A woman the novel calls Karpagatharu Vilas Aachi is a mother for exactly one hour; her newborn dies before the hour is up. She flees, leaving her husband behind, and later receives word of his death from Colombo in a phone call that contains only four words: “He died; that’s all.” Forged by such loss, she offers Nishant a philosophy hammered into shape by survival: a sari soaked in water will dry in four hours if you leave it alone, just like grief. Earlier in the same conversation, she describes watching an injured moose on a Canadian highway draw an ambulance and fifteen minutes of stopped traffic. A country’s progress, she suggests, is measured not only by how it values human life, but by how it responds to any life. She never connects that observation to the call from Colombo. Muttulingam trusts the silence to do its work, and it does.
Perhaps the most piercing figure, however, is Nishant’s Ukrainian landlady. She possesses everything the refugees lack, a home, money, and festivities, yet her life is staged against its own kind of emptiness. She shares her table and her compassion with her tenants, even welcoming Nishant back years after he deceived her. She seems to understand that dispossession isn’t always about geography; it is a universal human predicament in which only the form varies.
That is the novel’s political essence. It works through what is withheld rather than what is declared. No government is named, no army singled out, no side officially acquitted or condemned. Politics live in juxtaposition, in the pressure created by contrast and by what stands beside what. When a character known as Magistrate Annan observes that anyone who witnesses injustice and does nothing carries a portion of the blame, the line lands like a ruling. Not because Muttulingam argues his way to it, but because the novel itself has supplied the evidence.

The novel is not without its concessions; its origins as a popular magazine serial occasionally show in chapters driven by mass appeal rather than the story’s internal logic. Strong characters sometimes exit before fully revealing themselves. Yet these are worth living with, as the book’s power is not so fragile that it depends on seamlessness.

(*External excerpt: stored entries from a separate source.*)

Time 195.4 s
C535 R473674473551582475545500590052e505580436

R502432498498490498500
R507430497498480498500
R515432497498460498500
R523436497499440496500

What remains beyond doubt is Muttulingam’s attention to the inner lives of those pushed to the margins, people whose sense of right and wrong has been scrambled. The book’s best scenes press on the question of what we become when everything stable is stripped away, without ever needing to spell it out.
Amid the blunt sufferings, Muttulingam reveals these sudden pulses of poetry. Be it the final blackout, where Nishant is left in the dark holding a key to a door he cannot see, or at the beginning, when his mother, the one who pushed him away, keeps circling back to him in small, involuntary ways, through acts like the cooking of his favorite meal. She never says she misses him; instead, she soothes herself with a fact that feels like a mantra: “You and I shared one body for nine months.” It is a line of pure poetry, confirming that, at his best, Muttulingam is a writer of the first order.